Lakeside Manor, testified that he was in the first-floor community TV room adjacent to the

dining room at the time the fire occurred. According to R.L., he was watching TV when

appellant walked through the room. R.L. testified that he asked appellant to bring “some of

his movies down,” that appellant replied that he would “in a while,” and that appellant then

left the room walking toward “the rest room areas,” but returned about 45 minutes later and

told R.L. that he would get a movie from his apartment. R.L. testified that within a few

seconds of appellant leaving the room, he heard the fire alarm and saw smoke and flames

inside the dining area.

The state also admitted surveillance videos from the apartment complex showing

appellant getting off an elevator on the first floor of the apartment complex at 6:48 p.m. and

walking into the dining room area. At about 6:53 p.m., the video shows appellant leaving

the TV room and heading toward a stairwell. Two minutes later, the video shows R.L.

leaving the TV room and entering the stairwell, followed by a large plume of smoke.

Special Agent Derek Woodford of the Minnesota Bureau of Criminal Apprehension

testified that he interviewed appellant as part of the investigation of the fire. Agent

3 Woodford testified that during the interview, appellant claimed he had been in the dining

room just prior to the start of the fire “[l]ooking for deer” out a window. Appellant stated

that he did not smell smoke or see any flames while he was on the first floor and denied

starting the fire.

A jury found appellant guilty of all charged offenses except third-degree murder.

Appellant was then sentenced to 68 months for count 4, arson of Lakeside Manor. He also

received sentences, concurrent to count 4, the prior Lakeside Manor arson count, and to

each other, of: 88 months for count 5, arson of apartment 101; 98 months for count 6, arson

of apartment 102; and 98 months for each of counts 7-10, arson of apartments 103, 104,

212, and 325. He further received 48-month sentences, consecutive to one another and to all

prior pronounced sentences, for counts 11-13, arson of apartments 327, 439, and 557.

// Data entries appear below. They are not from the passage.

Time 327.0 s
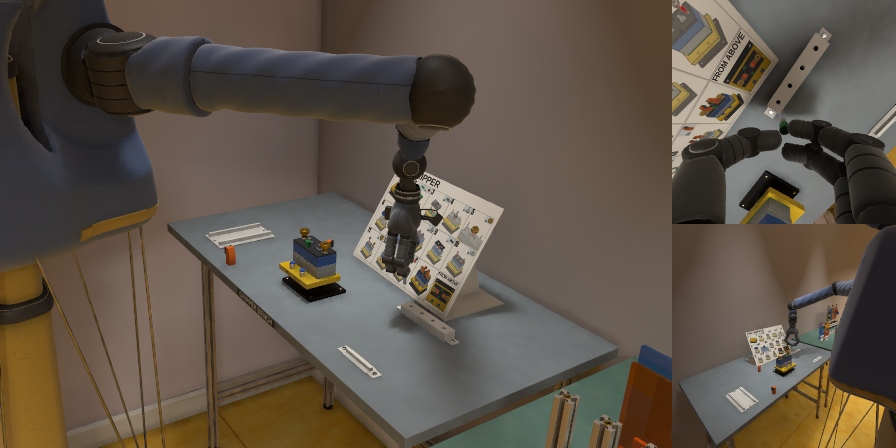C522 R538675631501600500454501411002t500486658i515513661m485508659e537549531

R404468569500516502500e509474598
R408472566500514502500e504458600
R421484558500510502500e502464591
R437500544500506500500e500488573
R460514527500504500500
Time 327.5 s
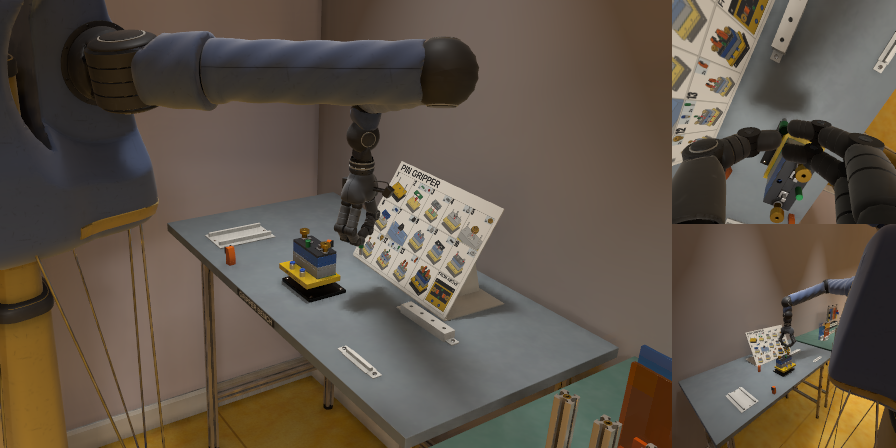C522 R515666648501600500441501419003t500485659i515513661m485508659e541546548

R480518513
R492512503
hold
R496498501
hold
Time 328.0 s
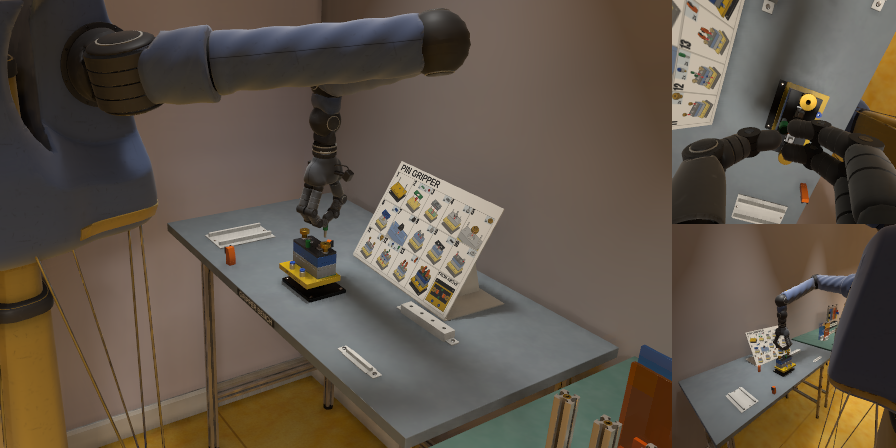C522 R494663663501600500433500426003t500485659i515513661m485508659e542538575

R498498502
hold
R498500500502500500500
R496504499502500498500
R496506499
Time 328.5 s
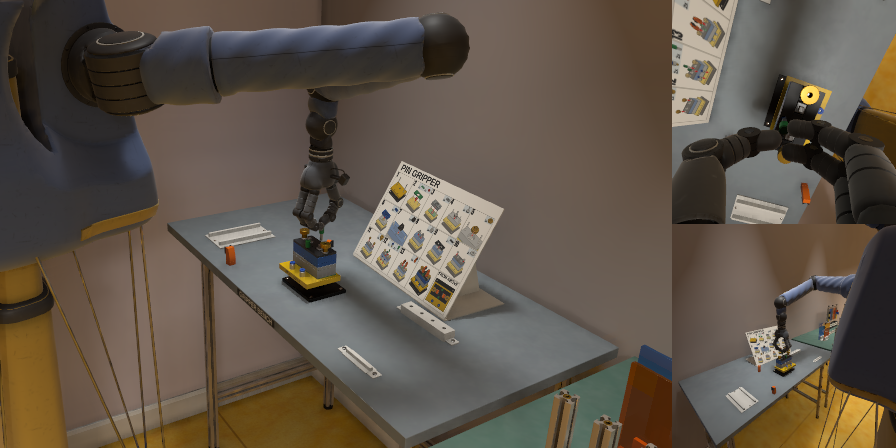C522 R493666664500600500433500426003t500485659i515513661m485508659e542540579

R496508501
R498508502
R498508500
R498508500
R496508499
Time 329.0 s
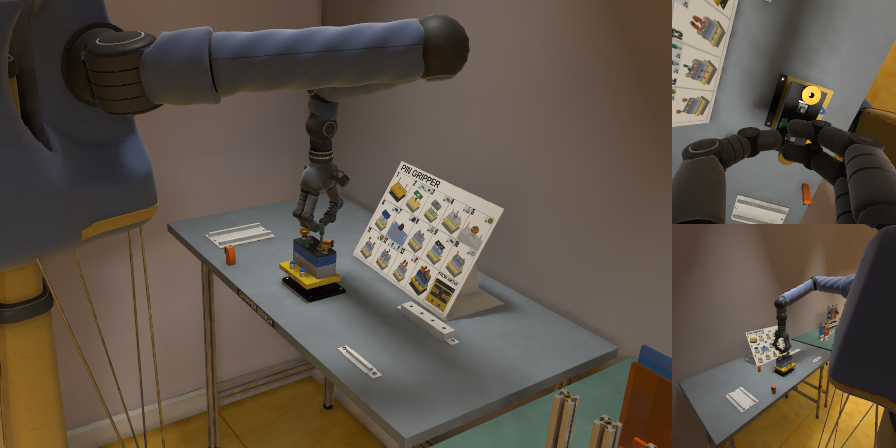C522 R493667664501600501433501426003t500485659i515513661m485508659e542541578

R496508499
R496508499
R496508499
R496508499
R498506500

Finally, the district court imposed a consecutive sentence to all previous sentences of 150

months for count 1, second-degree unintentional murder. The multitude of counts,

convictions, and sentences is complex. But, the total aggregate term of appellant’s sentence

was 392 months. This appeal followed.

DECISION

I.

When reviewing the sufficiency of evidence to support a conviction, this court

conducts “a painstaking analysis of the record to determine whether the evidence, when

viewed in the light most favorable to the conviction,” is sufficient to allow jurors to reach a

verdict of guilty. State v. Ortega, 813 N.W.2d 86, 100 (Minn. 2012) (quotation omitted).

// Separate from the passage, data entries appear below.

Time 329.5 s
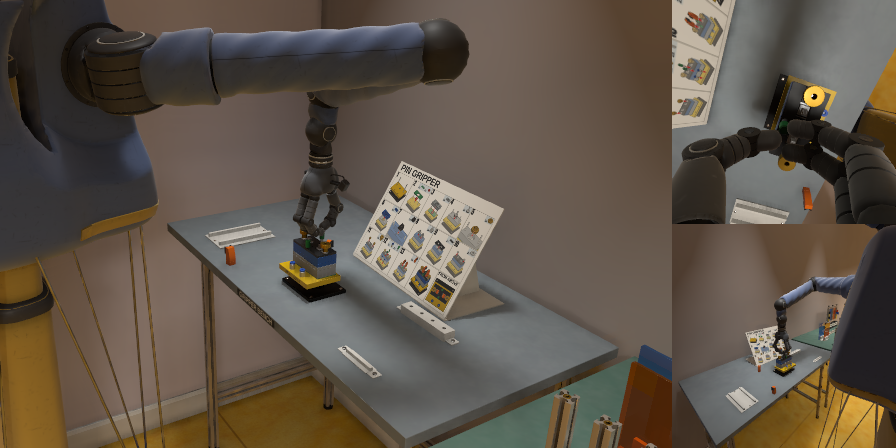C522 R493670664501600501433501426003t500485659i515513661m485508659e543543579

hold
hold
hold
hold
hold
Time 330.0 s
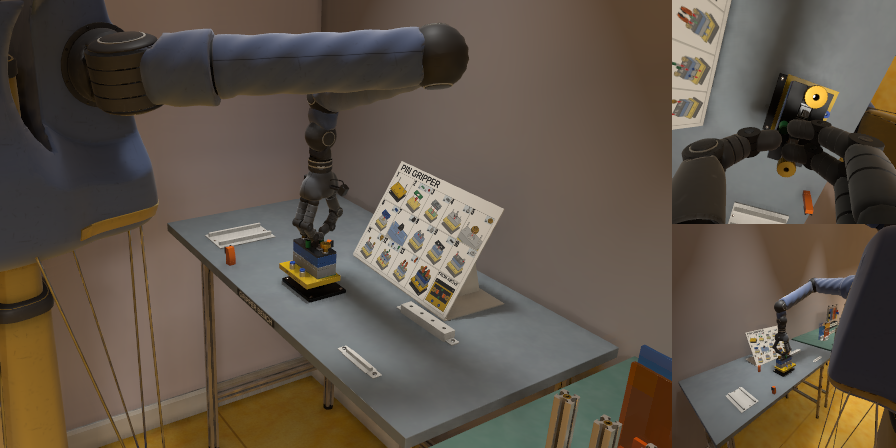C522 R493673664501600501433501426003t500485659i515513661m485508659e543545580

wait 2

We assume that “the jury believed the state’s witnesses and disbelieved any evidence to the

4 contrary.” State v. Caldwell, 803 N.W.2d 373, 384 (Minn. 2011) (quotation omitted). We

“will not disturb the verdict if the jury, acting with due regard for the presumption of

innocence and the requirement of proof beyond a reasonable doubt, could reasonably

conclude that the defendant was guilty of the charged offense.” Ortega, 813 N.W.2d at 100.

A conviction for arson in the first degree is warranted when one “unlawfully by

means of fire or explosives, intentionally destroys or damages any building that is used as a

dwelling at the time the act is committed.” Minn. Stat. § 609.561, subd. 1 (2012). Any

“separately secured or occupied” unit within a building “shall be deemed a separate

building” for purposes of the arson statutes. Minn. Stat. § 609.556, subd. 3 (2012).

Here, appellant was charged with ten counts of first-degree arson under Minn. Stat.

§ 609.561, subd. 1. Of these ten counts, the initial and predicate charge was for the

Lakeside Manor building itself and the other nine counts were for each of the most heavily

damaged apartments, including the apartment in which Gilland died. In this appeal,

appellant challenges only the sufficiency of the evidence for his convictions relating to the

nine separate apartment units.

“By definition, arson is a specific intent crime.” State v.